Don’t even try! It’s like trying to persuade an alcoholic to give up drink.

Oh, that’s a bit depressing. I went round just now and asked her to come and look at the fridge contents with me so we could make a shopping list. She did under duress, and whilst we were sitting there I started to just go very pragmatically through the clutter on the kitchen table and we even threw some stuff out. I could tell she didn’t see the need, but I made the excuse that it was curbing my Spring cleaning addiction (that’s a lie.) I am hoping that, when I’ve gone, she might actually like a kitchen table that’s not full of crap and might even appreciate my efforts…and then on the the next pile and so on. I don;t know. At least I’ll know I’ve done my best but am I doing it for her or me (or my husband?)

Hi Cath and welcome,

Our Mum is similar although her rooms aren’t so cluttered that they can’t be used. When I read the start of your first post, I thought my sister had taken my advice and joined the forum!

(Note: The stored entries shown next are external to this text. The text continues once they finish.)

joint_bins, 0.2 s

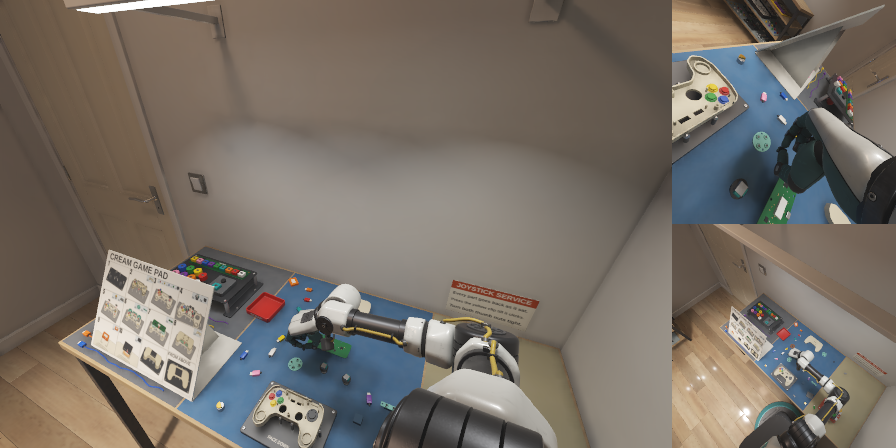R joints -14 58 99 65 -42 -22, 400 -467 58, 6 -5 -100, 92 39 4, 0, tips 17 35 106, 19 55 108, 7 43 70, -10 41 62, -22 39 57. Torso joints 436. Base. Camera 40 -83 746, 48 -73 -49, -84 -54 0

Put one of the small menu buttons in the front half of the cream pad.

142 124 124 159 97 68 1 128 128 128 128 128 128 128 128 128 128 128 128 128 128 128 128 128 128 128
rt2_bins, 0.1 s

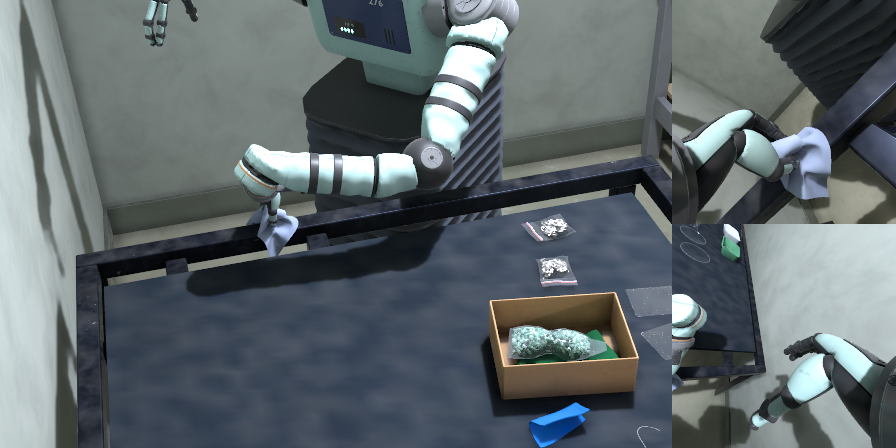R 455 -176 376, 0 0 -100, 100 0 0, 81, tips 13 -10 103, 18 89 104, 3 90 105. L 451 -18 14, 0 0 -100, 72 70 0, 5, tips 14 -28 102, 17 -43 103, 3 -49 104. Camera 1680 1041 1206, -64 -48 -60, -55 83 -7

We are hoping that come Spring and Summer she will start driving again and return to her various church activities. Like your Mum she lacks motivation and she has also lost confidence.

Melly1

Hi Cath

People who surrounded themselves with things. Usually, have a valid reason/s for it. It can be connected to loss or losing control or staying in control. It’s the only thing left they feel able to have a say in.

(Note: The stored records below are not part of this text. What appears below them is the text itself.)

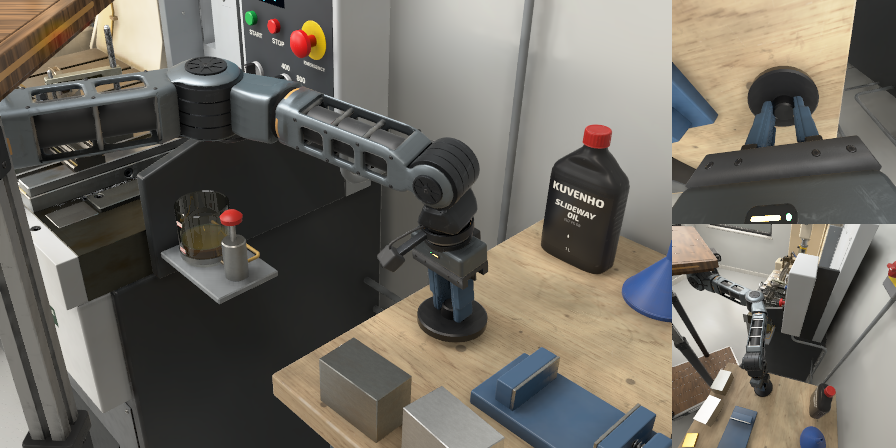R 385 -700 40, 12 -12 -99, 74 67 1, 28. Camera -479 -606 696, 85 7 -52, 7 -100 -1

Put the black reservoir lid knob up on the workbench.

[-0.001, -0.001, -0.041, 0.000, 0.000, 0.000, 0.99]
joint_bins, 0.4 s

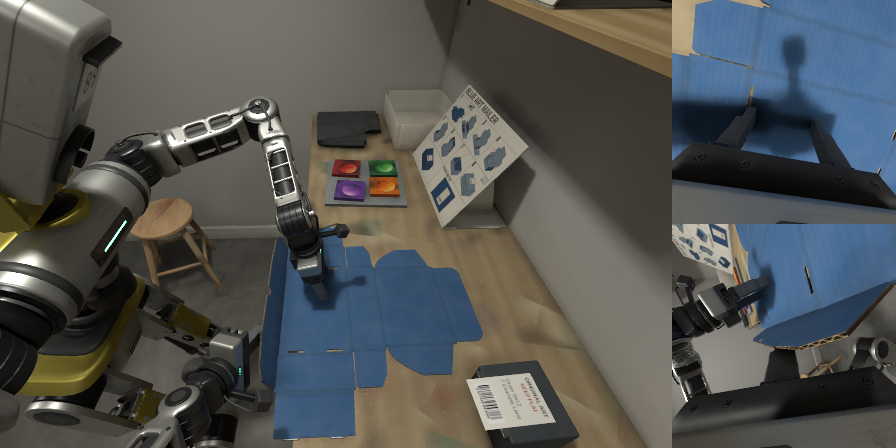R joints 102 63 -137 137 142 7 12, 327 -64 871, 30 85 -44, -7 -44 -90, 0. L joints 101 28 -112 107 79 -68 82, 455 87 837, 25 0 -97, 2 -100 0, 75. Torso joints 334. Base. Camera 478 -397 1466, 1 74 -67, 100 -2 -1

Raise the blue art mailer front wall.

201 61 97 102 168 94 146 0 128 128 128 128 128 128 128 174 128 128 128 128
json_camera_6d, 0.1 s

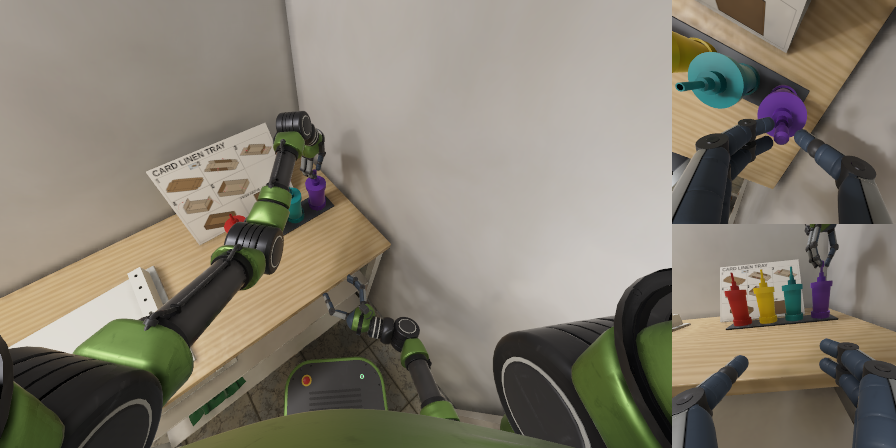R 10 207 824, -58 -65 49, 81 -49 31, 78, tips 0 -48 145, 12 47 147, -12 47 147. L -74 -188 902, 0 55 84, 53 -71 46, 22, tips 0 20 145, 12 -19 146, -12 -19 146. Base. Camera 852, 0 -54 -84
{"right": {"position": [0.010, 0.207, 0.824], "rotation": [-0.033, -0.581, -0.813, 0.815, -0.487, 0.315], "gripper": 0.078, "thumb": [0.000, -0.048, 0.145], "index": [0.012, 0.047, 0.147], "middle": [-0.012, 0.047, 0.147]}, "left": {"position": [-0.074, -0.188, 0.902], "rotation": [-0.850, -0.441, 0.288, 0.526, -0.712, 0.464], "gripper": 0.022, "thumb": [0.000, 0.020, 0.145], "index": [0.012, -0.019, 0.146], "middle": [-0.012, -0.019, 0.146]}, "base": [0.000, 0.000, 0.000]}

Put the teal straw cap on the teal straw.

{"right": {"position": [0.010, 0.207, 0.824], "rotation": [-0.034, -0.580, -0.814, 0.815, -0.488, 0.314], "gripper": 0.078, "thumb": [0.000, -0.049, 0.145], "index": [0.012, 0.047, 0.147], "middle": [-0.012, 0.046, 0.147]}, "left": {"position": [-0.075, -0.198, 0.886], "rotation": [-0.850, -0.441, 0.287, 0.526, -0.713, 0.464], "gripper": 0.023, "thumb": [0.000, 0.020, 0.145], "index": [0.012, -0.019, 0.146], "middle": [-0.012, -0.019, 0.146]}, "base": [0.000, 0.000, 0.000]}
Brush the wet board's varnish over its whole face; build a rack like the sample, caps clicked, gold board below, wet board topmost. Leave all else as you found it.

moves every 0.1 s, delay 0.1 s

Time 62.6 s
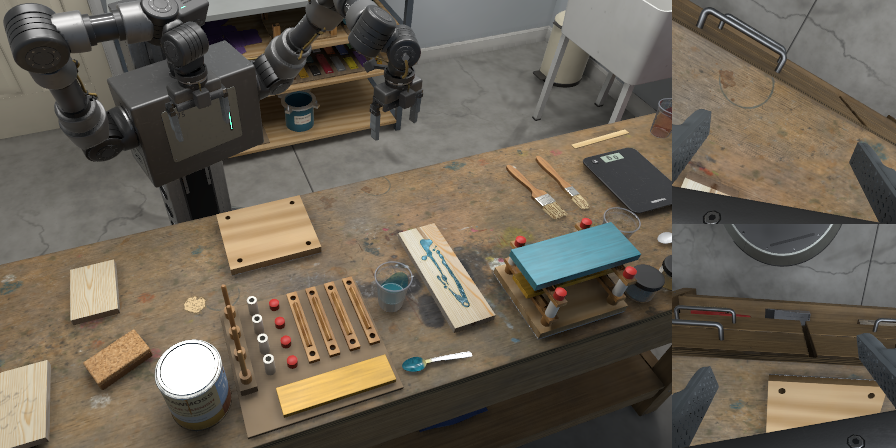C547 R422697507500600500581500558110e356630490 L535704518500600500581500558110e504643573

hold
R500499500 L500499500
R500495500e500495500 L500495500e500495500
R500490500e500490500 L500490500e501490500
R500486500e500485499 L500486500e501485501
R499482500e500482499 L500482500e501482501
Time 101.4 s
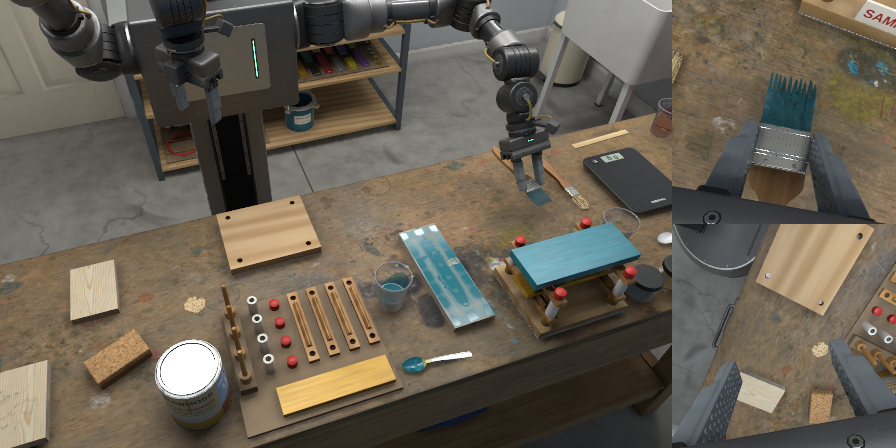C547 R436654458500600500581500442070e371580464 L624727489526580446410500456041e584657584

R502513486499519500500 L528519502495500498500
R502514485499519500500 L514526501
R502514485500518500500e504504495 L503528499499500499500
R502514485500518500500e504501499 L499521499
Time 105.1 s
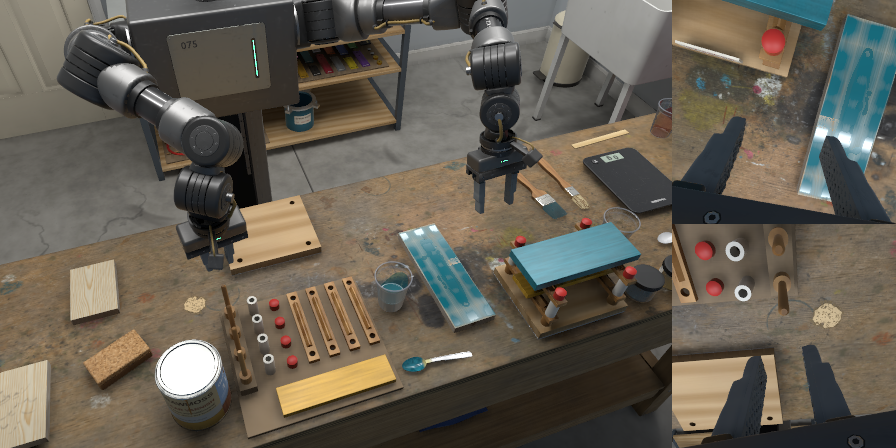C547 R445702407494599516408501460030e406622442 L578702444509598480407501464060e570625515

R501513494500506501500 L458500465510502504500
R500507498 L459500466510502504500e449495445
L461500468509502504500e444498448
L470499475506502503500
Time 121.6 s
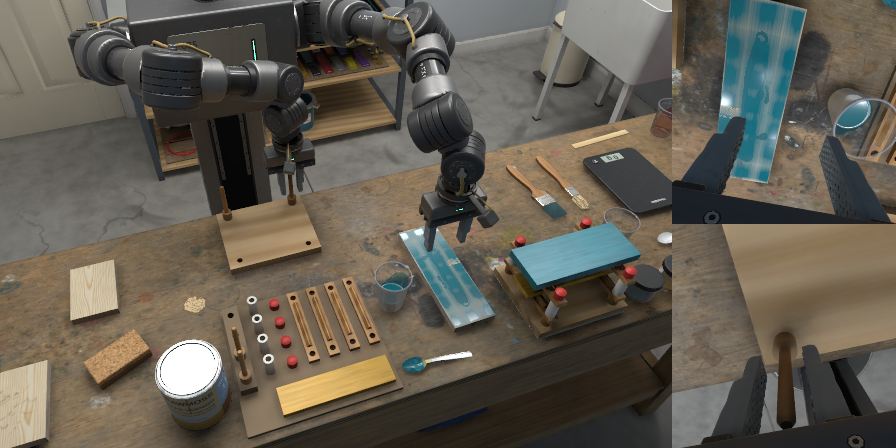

Our home is the safe place that we make. Have a think if someone can into your home. And started to tell you how to organise your home/life. If your Mum is not in any danger and/or at risk. And is happy to live this way. It’s her choice.

Sure, but given that she was admitted to hospital with a lung issue, I would have thought that a de-clutter would lead to easier cleaning and elimination of dust which could aggravate the condition? If the rooms are clearer, it might encourage her to use them more and therefore move a bit more in the house. That would be a side-benefit. I appreciate the views and yes I would not be that happy with someone changing the way I live. That’s why it isn’t easy. I’m just hoping it might give a more positive outlook - surely that’s worth pursuing for a time and if it’s not wanted then I’ll step away. At least I’ll know I’ve tried.

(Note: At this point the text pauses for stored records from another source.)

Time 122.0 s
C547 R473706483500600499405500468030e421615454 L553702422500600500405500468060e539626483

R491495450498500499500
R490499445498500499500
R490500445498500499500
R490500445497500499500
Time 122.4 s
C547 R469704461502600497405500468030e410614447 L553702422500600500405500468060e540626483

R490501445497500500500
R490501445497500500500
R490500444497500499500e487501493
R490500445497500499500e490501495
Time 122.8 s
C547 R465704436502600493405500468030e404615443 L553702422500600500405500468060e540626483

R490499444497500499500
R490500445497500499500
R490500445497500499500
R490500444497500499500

Hi Cath, Would your mum consider getting a dog? That would certainly get her moving! The dog would need to go for walks every day and would need to be go in and out of the garden.

Hi, unfortunately no, that’s not an option. A shame as would be good company as well.

Cath - your mum is probably a bit depressed due to the Covid restrictions. It is really unfair that your mum has had her group activities taken away from her. Those frequent social events were very important to her and I reckon she misses them very much. Life must seem rather boring stuck at home all the time.
My advice is to try to bring some fun/happiness into her life. I know it’s not easy with so many places closed, but think about what she would like doing at home with you. If she likes singing you could put some songs on YouTube or would she like playing cards or board games?
Alternatively you could possibly get a dvd of exercises for older ladies and do the exercises with her. If she sees you enjoying the exercises she is more likely to join in. There are exercises now such as ‘chair yoga’ that she might like.
Hope this helps.

Karen I agree. Will try. The neighbour (just had a hip operation but working hard to rehab) saw me today and also offered to walk Mum up and down the street. This was met with negativity from Mum but it was/is such a kind offer. I think it would be good. ‘What’s the harm in trying?’, I’ll ask her.

Bit shocked that she’s had no medical follow-up from the hospital - except a chest xray. What she needs is professional Physio/OT advice on moving to help her fitness and breathing. Is there a route I can go to get this actioned? She had OT and physio i the hospital - I would have thought they’d ensure it was kept up?